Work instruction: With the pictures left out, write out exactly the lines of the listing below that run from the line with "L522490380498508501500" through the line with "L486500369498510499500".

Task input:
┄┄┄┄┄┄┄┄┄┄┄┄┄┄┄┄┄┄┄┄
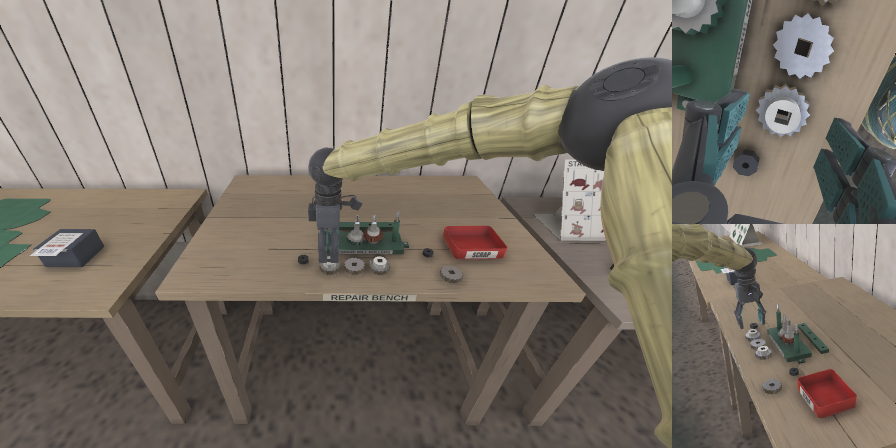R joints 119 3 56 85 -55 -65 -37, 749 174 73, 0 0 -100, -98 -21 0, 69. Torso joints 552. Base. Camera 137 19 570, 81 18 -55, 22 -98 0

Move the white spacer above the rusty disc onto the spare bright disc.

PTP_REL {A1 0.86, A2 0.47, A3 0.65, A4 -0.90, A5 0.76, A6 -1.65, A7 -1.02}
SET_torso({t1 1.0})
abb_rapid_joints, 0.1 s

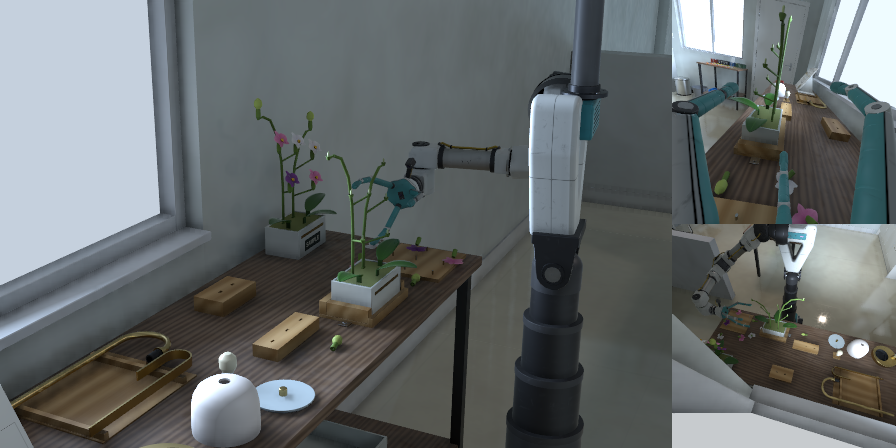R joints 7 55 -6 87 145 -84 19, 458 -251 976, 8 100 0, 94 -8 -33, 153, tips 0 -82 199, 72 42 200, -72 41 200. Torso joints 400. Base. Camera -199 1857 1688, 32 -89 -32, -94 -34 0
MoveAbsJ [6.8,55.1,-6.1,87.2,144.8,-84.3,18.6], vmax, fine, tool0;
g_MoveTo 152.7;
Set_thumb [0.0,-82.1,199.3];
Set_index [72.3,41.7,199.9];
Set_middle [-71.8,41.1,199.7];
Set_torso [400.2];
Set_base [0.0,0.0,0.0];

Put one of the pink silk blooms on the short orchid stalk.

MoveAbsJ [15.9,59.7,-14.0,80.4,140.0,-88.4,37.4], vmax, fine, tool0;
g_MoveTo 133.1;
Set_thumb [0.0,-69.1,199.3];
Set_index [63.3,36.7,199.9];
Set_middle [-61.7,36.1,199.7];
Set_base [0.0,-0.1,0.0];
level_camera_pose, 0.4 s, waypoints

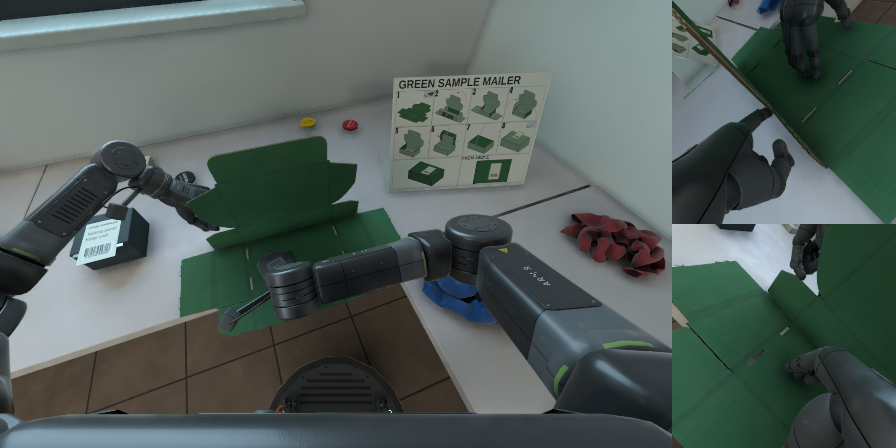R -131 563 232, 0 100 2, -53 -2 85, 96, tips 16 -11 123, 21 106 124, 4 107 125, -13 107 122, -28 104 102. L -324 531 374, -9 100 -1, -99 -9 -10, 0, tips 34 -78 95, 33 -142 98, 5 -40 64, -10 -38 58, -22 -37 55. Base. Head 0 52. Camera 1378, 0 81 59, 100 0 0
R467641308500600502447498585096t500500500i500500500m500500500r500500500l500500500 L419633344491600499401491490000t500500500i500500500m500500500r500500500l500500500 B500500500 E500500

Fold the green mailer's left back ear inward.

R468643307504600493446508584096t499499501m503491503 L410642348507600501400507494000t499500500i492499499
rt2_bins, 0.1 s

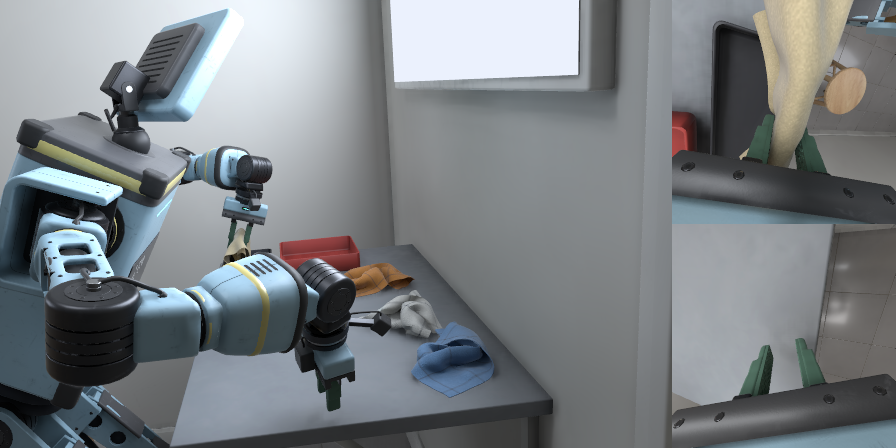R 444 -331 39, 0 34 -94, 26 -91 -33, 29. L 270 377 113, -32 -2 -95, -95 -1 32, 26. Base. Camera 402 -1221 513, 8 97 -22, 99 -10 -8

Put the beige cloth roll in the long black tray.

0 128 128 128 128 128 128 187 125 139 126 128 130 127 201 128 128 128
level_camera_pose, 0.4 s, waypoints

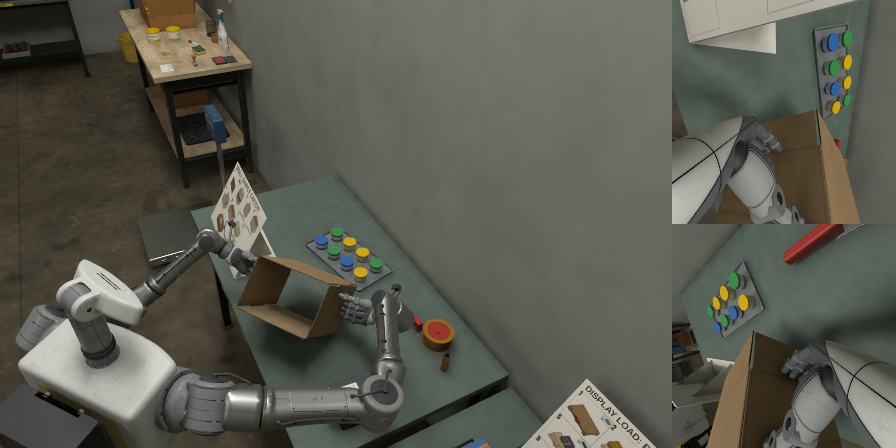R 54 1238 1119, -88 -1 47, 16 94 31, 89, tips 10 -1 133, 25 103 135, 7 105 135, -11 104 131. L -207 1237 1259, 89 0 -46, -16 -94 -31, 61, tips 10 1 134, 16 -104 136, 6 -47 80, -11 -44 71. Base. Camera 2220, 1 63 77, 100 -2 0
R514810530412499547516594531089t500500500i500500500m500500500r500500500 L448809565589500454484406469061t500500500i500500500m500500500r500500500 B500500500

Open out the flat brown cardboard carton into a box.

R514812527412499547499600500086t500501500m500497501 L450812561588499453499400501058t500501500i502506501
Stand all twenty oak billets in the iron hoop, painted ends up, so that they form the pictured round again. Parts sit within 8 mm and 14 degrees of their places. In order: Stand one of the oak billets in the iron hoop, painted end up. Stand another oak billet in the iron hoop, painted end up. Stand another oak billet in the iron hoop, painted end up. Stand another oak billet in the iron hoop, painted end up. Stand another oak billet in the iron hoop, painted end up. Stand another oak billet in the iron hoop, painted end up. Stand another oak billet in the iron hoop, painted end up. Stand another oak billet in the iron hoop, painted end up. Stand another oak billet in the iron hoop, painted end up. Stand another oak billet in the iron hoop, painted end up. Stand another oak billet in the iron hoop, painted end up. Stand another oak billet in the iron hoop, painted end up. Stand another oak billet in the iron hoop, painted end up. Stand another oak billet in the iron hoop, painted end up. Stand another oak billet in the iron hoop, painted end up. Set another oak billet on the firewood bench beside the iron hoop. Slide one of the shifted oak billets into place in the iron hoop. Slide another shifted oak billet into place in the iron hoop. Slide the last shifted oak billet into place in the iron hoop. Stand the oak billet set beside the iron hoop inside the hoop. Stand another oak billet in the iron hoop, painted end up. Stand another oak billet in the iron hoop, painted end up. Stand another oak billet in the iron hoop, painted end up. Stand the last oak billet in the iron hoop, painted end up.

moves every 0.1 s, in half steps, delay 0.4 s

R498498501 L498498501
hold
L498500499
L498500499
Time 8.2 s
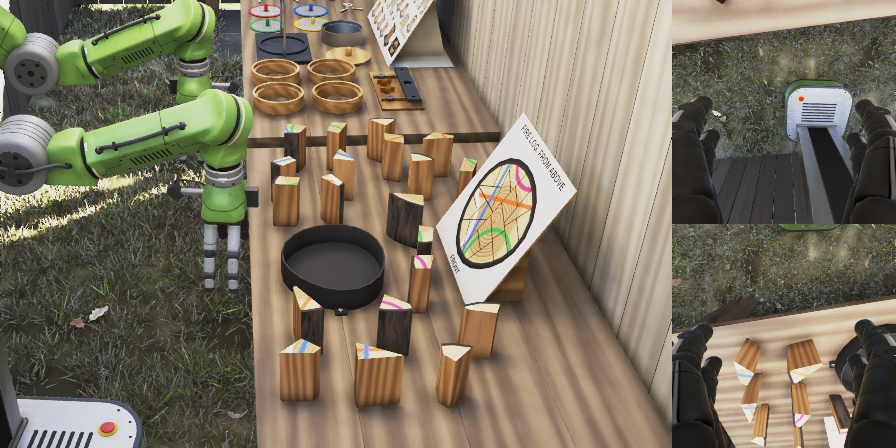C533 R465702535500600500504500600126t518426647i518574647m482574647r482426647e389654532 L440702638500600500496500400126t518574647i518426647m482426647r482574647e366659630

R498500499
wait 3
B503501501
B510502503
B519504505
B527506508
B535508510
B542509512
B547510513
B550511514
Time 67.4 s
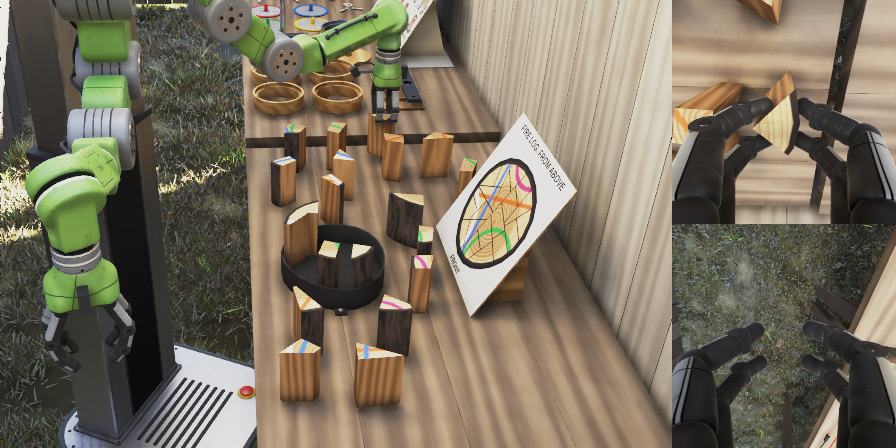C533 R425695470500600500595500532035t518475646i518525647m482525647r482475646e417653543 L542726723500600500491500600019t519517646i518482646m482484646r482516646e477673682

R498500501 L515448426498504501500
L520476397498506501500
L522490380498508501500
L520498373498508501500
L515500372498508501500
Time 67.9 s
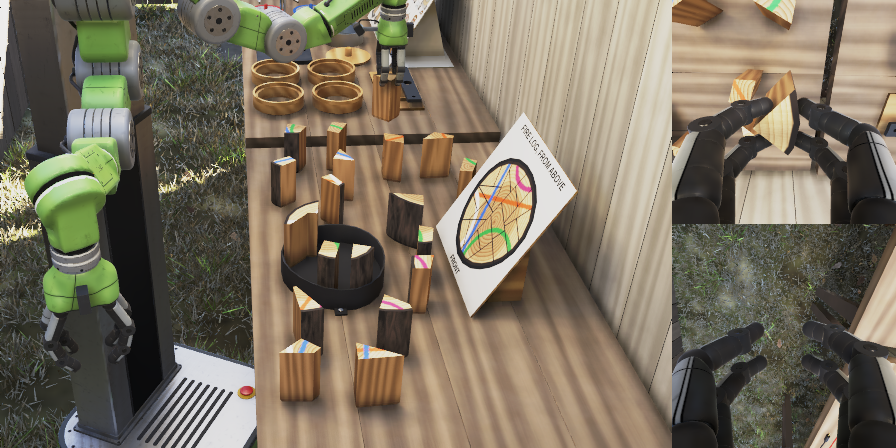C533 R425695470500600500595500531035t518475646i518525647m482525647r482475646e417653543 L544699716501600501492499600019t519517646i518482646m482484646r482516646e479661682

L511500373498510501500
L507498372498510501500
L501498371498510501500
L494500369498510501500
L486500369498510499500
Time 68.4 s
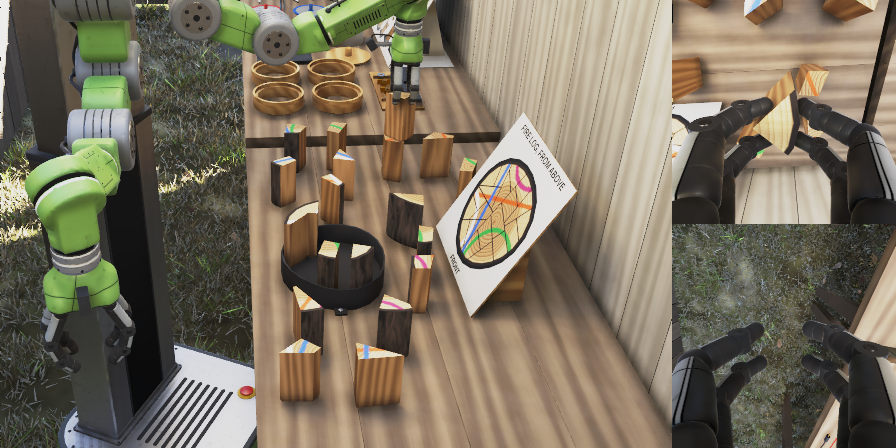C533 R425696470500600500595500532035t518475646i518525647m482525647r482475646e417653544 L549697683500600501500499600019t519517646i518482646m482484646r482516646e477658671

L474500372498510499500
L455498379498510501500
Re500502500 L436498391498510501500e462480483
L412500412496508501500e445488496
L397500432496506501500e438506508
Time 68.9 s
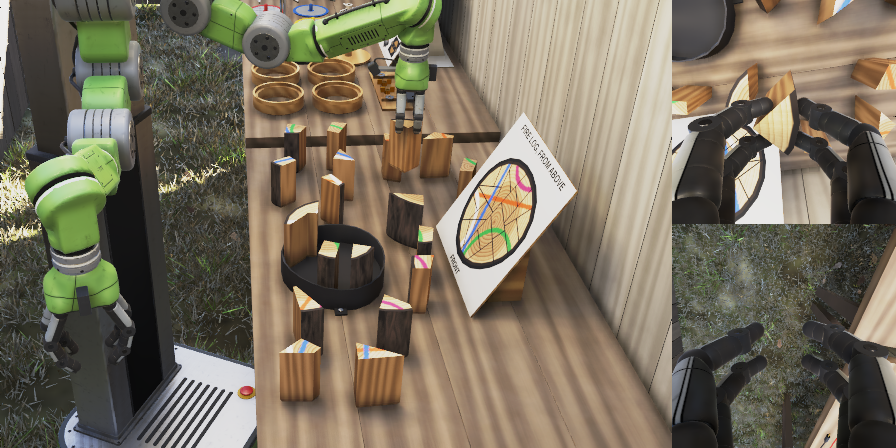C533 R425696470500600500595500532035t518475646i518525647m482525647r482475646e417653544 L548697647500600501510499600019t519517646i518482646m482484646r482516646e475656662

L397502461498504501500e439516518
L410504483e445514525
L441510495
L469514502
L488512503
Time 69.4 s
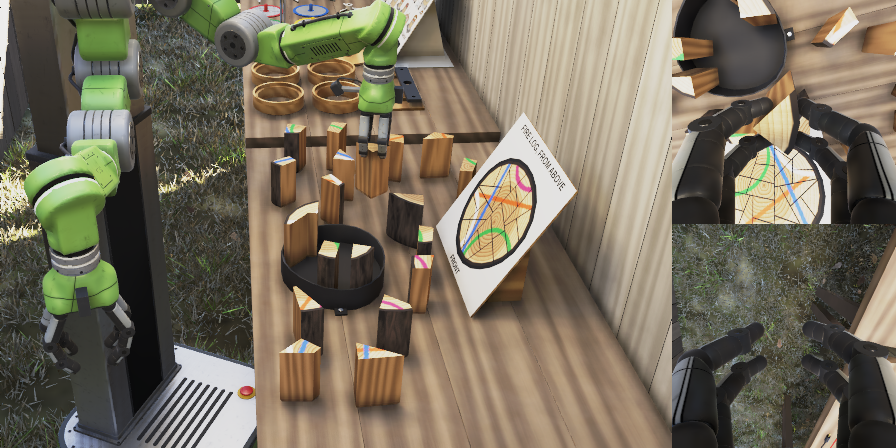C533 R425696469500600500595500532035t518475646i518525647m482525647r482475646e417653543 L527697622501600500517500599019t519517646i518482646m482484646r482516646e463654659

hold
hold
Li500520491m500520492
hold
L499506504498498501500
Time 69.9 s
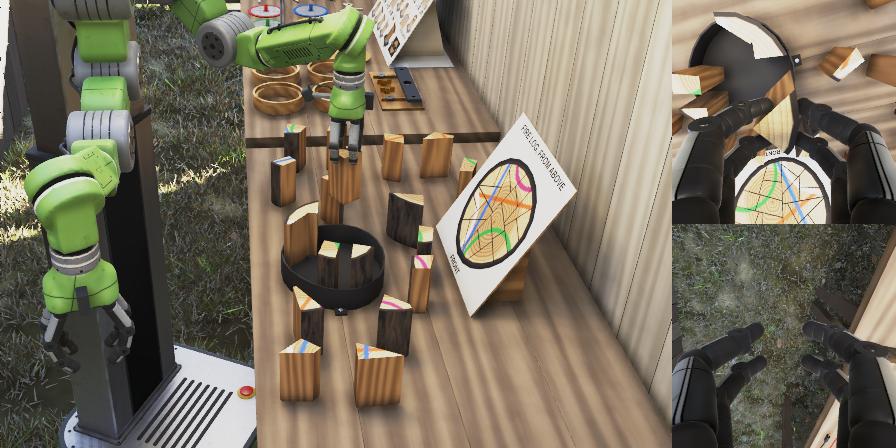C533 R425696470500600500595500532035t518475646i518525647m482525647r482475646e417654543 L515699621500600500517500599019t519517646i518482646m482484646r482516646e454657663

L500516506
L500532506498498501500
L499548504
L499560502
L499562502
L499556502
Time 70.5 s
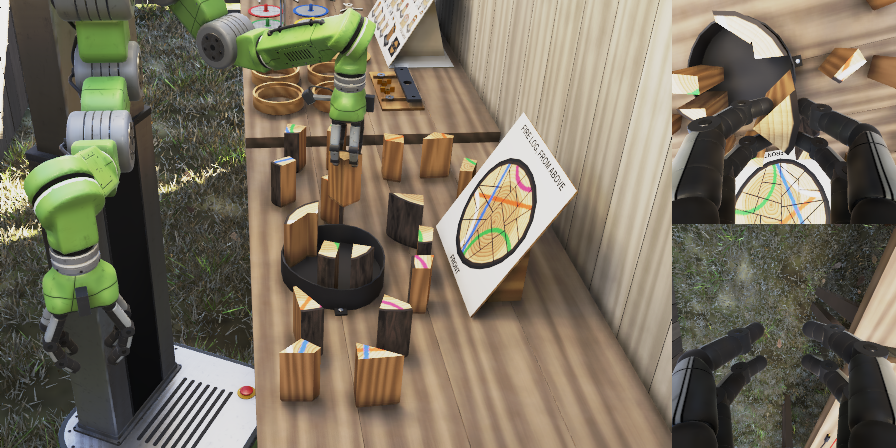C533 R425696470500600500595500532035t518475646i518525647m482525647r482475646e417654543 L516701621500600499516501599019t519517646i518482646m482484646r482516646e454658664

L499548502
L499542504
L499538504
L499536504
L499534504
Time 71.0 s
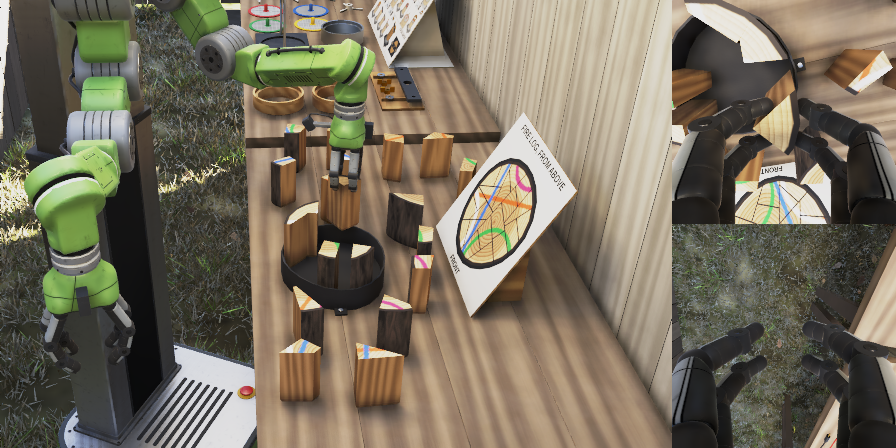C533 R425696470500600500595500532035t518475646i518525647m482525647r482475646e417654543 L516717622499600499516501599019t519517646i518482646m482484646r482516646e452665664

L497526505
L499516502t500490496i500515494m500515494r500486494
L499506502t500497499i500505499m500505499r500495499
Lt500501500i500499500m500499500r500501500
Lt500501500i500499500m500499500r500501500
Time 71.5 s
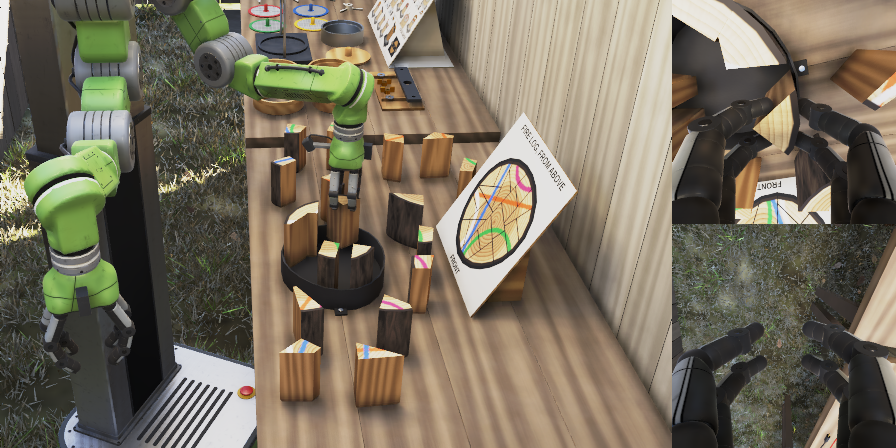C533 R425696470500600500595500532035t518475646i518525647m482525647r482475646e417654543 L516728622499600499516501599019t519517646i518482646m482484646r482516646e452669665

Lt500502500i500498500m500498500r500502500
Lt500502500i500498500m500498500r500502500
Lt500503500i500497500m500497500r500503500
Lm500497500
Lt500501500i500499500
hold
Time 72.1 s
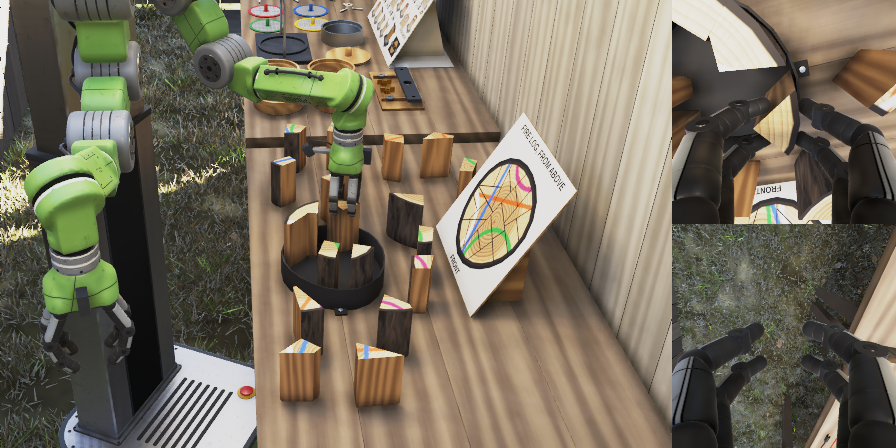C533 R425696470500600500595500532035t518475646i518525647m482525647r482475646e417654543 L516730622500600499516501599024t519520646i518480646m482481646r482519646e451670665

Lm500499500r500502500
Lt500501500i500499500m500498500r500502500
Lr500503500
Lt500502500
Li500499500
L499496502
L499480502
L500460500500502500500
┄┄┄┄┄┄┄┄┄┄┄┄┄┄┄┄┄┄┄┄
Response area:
L522490380498508501500
L520498373498508501500
L515500372498508501500
Time 67.9 s
C533 R425695470500600500595500531035t518475646i518525647m482525647r482475646e417653543 L544699716501600501492499600019t519517646i518482646m482484646r482516646e479661682

L511500373498510501500
L507498372498510501500
L501498371498510501500
L494500369498510501500
L486500369498510499500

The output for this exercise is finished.